Two lactic acid bacterial genera including Lactobacillus and Enterococcus were differentially regulated by SBO among the abundant OTUs in the cecum, however, no statistical differences were observed on the relative abundance of these bacterial genera between treatments, which may be related with the adding levels of SBO (Additional file 3). Lactic acid bacteria provide a myriad of beneficial effects to the host, and are widely used as probiotics in animal production [37, 38]. It is interesting to note that Lactobacillus was upregulated by 0.5, 2.0, and 3.5 g/kg SBO, while the Enterococcus was obviously reduced in response to 0.5, 2.0, and 3.5 g/kg SBO. An upregulation in the Lactobacillus abundance is consistent with earlier observations that SBO administration was associated with population of the Lactobacillus species [17, 39]. The lactate concentration in excreta was significantly positive correlation with Lactobacillus in the cecum (Table 4). Both Lactobacillus spp. and acetate production in the cecum of chickens by xylo-oligosaccharides treated diets have been shown to be increased, may promote intestinal health [40].The abundance of Enterococcus was reduced by lower levels of SBO (Additional file 3).
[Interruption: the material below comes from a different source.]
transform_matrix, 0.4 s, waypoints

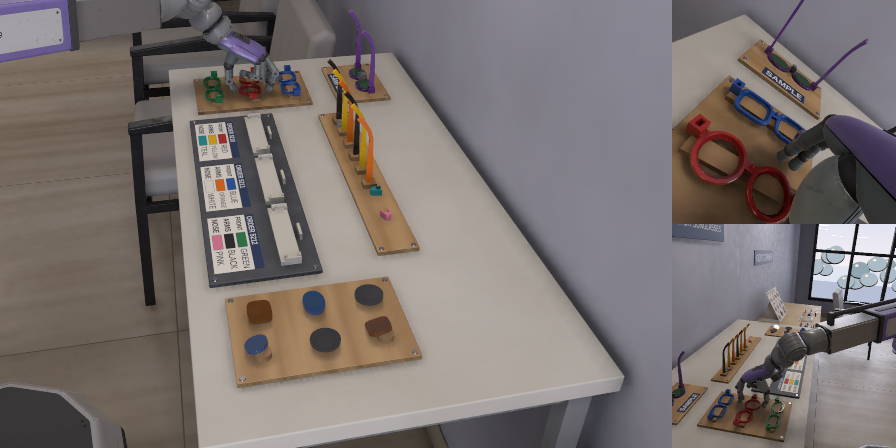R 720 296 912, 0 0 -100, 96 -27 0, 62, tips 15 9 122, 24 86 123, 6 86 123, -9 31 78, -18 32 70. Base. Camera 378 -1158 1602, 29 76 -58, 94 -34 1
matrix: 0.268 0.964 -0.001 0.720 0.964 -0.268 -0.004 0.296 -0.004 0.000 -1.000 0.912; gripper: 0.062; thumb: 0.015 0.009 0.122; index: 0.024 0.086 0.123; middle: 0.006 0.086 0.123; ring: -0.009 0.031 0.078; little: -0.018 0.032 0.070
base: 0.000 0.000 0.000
Enterobacter aerogenes has been showed to be responsible for the degradation of L-tryptophan to skatole in cecum of broilers [18]. A lone Proteobacteria (Escherichia) was also reduced by all levels of SBO and CHL, and significantly positive correlation with the levels of skatole in excreta, which is in agreement of earlier reports of a downregulation of Escherichia in response to in-feed SBO[16, 18]. Escherichia is a typical harmful bacterium in the intestinal tract that is involved in the degradation of tryptophan to indole [41]. These results collectively suggest that SBO has a strong tendency improve the intestinal microbial balance [3] by favouring a quick proliferation of beneficial strains and inhibiting the growth of pathogenic microbes [7] and then contributes to reduce the production of odor compounds [18, 42].
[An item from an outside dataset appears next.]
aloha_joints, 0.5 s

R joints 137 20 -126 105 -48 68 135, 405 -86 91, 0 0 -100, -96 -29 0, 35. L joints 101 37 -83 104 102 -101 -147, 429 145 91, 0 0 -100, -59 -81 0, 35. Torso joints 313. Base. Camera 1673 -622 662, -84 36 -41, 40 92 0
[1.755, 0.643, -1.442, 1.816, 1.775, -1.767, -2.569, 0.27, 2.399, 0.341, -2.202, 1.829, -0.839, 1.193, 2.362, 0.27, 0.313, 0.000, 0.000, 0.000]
Our results show that a higher positive correlation for acetate versus Faecalibacterium, which is a bacterial stain known to ferment mono-oligosaccharides and oligosaccharides into butyrate and lactate [31]. The intestinal metabolite skatole is generated by decarboxylation of indoleacetic acid by Bacteroides spp. and Clostridium spp. [43]. Indole formation is converted from tryptophan via the action of the enzyme tryptophanase, which is expressed in many Gram-positive bacterial species including Escherichia coli, Clostridium spp. and Bacteroides spp. [44–46]. Our results show that a positive correlation for indole versus Bilophila, skatole versus Bacteroides, Bilophila and Escherichia, which is in agreement of earlier report of Uncultured Lachnospiraceae bacterium and Bacteroides sp. are associated with the production of major odor-causing compounds in the excreta of broilers [3].
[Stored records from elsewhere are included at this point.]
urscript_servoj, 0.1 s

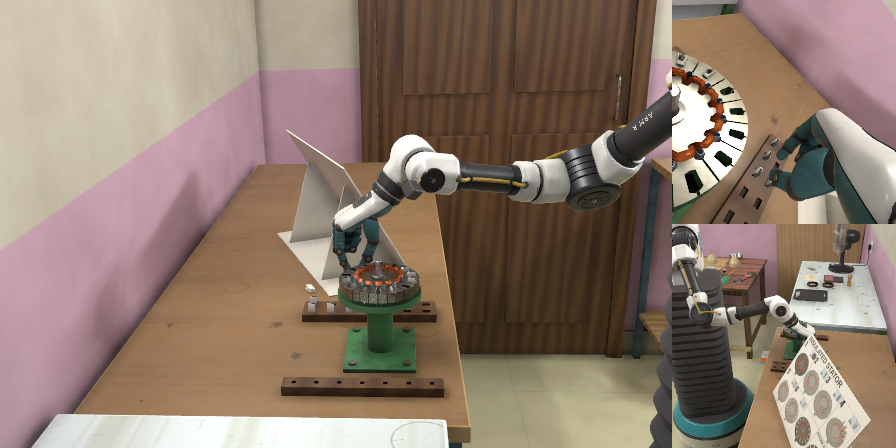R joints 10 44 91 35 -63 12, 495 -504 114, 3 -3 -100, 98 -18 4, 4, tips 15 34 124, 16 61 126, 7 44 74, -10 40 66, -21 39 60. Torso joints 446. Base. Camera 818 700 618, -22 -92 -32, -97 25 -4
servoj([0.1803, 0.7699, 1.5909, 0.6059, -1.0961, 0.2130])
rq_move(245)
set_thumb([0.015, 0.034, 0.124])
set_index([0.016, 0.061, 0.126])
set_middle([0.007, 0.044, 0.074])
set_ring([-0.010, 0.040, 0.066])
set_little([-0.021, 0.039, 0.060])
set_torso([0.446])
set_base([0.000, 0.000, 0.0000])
Indole and skatole are mainly produced by the microbial degradation of several substrates of cecum of broilers. The present study demonstrated that supplementation of broilers dietary SBO significantly reduced the production of odor compounds in excreta, and this effect was associated with cecal microbiota composition, in comparison to its un-supplemented control counterpart, and these partly similar to those of CHL individuals.